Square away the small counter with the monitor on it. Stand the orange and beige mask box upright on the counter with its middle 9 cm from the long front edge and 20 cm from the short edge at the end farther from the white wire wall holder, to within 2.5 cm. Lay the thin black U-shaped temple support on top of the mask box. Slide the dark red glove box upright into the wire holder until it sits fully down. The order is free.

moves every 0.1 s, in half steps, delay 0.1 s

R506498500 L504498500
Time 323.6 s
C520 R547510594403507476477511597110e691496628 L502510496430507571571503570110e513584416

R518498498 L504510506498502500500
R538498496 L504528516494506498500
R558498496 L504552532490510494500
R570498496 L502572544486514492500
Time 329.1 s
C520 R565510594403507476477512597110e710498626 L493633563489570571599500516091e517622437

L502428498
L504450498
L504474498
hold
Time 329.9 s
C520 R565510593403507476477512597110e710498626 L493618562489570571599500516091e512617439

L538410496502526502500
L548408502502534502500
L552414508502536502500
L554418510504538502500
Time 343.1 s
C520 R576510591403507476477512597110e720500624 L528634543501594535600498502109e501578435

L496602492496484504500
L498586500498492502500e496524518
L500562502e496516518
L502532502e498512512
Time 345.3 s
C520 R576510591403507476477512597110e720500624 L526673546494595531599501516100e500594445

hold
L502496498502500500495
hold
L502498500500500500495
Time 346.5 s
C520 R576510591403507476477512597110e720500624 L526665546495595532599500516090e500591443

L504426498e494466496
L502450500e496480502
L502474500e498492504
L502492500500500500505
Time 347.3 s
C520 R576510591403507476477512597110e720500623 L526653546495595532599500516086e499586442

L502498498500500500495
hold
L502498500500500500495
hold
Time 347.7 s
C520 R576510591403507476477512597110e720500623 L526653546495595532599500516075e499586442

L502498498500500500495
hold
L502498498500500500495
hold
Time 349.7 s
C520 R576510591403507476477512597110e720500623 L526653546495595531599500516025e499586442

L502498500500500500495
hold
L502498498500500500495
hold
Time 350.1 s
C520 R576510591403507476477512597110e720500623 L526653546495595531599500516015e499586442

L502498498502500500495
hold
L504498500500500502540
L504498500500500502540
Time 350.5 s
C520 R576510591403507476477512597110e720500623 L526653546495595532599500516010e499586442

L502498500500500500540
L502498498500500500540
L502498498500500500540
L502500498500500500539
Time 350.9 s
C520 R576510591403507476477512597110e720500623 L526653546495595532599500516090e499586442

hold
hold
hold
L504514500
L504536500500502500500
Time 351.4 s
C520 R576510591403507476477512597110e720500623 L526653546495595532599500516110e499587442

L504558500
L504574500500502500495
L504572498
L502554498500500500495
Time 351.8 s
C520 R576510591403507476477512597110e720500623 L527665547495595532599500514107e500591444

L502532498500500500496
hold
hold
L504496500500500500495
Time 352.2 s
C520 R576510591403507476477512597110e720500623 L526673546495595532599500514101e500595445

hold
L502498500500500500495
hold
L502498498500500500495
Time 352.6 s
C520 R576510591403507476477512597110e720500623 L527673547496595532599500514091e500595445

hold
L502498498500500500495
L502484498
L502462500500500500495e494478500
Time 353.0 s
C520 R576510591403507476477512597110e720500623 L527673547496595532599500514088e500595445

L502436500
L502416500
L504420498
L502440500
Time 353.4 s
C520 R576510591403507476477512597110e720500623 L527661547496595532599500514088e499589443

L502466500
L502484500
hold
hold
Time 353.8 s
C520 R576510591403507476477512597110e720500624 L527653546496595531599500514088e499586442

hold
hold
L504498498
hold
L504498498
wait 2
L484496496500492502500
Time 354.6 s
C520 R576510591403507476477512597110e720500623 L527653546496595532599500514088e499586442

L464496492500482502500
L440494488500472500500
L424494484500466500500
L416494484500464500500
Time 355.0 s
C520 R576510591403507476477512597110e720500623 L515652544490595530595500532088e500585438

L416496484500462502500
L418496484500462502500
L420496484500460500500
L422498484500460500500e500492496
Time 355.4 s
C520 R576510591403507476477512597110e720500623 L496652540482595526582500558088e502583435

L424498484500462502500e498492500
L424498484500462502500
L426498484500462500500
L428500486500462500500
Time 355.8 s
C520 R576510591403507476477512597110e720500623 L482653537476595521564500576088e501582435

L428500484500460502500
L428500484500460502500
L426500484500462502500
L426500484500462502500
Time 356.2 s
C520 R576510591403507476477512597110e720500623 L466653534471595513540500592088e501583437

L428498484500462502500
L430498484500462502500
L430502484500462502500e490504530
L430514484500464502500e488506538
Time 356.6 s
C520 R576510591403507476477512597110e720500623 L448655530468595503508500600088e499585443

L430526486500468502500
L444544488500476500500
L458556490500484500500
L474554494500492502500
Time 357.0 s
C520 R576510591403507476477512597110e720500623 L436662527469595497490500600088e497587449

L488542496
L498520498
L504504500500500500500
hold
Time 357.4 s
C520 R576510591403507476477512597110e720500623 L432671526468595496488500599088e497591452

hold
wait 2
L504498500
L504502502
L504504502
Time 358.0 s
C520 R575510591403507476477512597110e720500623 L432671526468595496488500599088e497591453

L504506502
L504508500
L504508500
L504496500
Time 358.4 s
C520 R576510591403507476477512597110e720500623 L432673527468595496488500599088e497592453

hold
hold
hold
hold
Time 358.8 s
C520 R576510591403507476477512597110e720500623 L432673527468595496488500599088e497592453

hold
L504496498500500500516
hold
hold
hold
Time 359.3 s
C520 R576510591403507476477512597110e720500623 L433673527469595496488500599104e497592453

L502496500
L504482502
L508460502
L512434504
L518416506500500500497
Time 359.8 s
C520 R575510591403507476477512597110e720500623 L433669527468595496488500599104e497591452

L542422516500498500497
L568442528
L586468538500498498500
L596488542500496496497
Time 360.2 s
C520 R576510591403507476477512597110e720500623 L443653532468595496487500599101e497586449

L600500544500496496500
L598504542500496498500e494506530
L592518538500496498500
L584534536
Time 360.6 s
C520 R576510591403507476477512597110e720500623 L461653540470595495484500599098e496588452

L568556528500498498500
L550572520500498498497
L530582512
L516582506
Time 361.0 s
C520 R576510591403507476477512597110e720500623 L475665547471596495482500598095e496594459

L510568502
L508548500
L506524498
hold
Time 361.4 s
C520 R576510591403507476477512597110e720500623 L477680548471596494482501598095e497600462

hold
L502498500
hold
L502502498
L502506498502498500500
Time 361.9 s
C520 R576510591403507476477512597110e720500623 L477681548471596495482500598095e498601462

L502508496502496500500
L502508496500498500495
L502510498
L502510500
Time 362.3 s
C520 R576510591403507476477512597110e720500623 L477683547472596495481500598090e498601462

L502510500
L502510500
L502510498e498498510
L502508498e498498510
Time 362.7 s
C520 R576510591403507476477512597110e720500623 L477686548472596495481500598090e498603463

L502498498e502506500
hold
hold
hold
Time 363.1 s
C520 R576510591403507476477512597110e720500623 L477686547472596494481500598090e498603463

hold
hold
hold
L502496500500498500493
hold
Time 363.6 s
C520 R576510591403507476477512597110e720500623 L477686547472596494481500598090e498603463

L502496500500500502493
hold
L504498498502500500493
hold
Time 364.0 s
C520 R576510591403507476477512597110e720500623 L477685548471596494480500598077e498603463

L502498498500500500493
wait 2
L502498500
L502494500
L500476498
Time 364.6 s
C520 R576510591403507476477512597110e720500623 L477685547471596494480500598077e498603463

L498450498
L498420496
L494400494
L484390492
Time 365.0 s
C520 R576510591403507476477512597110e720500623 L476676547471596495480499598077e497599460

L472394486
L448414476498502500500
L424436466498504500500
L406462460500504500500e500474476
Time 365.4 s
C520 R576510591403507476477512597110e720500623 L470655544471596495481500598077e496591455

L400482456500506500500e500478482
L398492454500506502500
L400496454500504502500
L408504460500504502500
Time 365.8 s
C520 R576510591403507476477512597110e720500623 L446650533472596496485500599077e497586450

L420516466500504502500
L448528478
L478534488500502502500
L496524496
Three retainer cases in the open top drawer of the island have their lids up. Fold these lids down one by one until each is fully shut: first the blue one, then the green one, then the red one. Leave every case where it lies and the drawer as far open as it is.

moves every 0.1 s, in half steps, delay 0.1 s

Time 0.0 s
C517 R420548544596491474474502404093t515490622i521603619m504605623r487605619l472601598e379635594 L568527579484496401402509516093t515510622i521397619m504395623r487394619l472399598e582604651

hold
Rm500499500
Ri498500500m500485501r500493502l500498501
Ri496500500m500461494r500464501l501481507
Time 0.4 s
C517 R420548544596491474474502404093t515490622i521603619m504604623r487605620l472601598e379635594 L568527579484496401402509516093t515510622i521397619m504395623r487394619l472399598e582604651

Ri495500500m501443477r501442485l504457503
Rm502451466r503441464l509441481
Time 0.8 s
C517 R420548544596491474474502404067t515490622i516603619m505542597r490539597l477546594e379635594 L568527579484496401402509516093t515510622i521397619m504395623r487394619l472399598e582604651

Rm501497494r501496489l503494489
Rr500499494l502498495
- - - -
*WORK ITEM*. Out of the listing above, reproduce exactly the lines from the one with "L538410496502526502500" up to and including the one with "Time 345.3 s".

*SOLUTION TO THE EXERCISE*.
L538410496502526502500
L548408502502534502500
L552414508502536502500
L554418510504538502500
Time 343.1 s
C520 R576510591403507476477512597110e720500624 L528634543501594535600498502109e501578435

L496602492496484504500
L498586500498492502500e496524518
L500562502e496516518
L502532502e498512512
Time 345.3 s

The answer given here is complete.